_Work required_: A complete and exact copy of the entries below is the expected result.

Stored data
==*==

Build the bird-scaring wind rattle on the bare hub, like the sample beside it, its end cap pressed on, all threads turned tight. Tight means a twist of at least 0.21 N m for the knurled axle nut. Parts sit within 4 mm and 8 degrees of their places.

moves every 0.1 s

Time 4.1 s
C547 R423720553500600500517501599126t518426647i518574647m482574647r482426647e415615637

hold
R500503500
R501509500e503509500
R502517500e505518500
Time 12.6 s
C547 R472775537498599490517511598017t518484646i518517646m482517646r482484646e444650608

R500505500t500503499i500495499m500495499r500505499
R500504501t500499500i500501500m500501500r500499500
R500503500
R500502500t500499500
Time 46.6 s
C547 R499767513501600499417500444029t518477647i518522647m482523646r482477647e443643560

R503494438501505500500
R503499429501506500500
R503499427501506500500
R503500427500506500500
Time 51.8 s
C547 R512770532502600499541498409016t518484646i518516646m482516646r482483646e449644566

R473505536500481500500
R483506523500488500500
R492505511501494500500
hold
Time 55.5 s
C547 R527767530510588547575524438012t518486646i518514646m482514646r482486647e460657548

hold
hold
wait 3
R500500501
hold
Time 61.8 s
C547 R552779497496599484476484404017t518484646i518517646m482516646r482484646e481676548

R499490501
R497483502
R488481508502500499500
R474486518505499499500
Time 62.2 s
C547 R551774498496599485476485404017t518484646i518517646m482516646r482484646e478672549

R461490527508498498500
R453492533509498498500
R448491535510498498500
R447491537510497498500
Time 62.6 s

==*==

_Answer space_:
Build the bird-scaring wind rattle on the bare hub, like the sample beside it, its end cap pressed on, all threads turned tight. Tight means a twist of at least 0.21 N m for the knurled axle nut. Parts sit within 4 mm and 8 degrees of their places.

moves every 0.1 s

Time 4.1 s
C547 R423720553500600500517501599126t518426647i518574647m482574647r482426647e415615637

hold
R500503500
R501509500e503509500
R502517500e505518500
Time 12.6 s
C547 R472775537498599490517511598017t518484646i518517646m482517646r482484646e444650608

R500505500t500503499i500495499m500495499r500505499
R500504501t500499500i500501500m500501500r500499500
R500503500
R500502500t500499500
Time 46.6 s
C547 R499767513501600499417500444029t518477647i518522647m482523646r482477647e443643560

R503494438501505500500
R503499429501506500500
R503499427501506500500
R503500427500506500500
Time 51.8 s
C547 R512770532502600499541498409016t518484646i518516646m482516646r482483646e449644566

R473505536500481500500
R483506523500488500500
R492505511501494500500
hold
Time 55.5 s
C547 R527767530510588547575524438012t518486646i518514646m482514646r482486647e460657548

hold
hold
wait 3
R500500501
hold
Time 61.8 s
C547 R552779497496599484476484404017t518484646i518517646m482516646r482484646e481676548

R499490501
R497483502
R488481508502500499500
R474486518505499499500
Time 62.2 s
C547 R551774498496599485476485404017t518484646i518517646m482516646r482484646e478672549

R461490527508498498500
R453492533509498498500
R448491535510498498500
R447491537510497498500
Time 62.6 s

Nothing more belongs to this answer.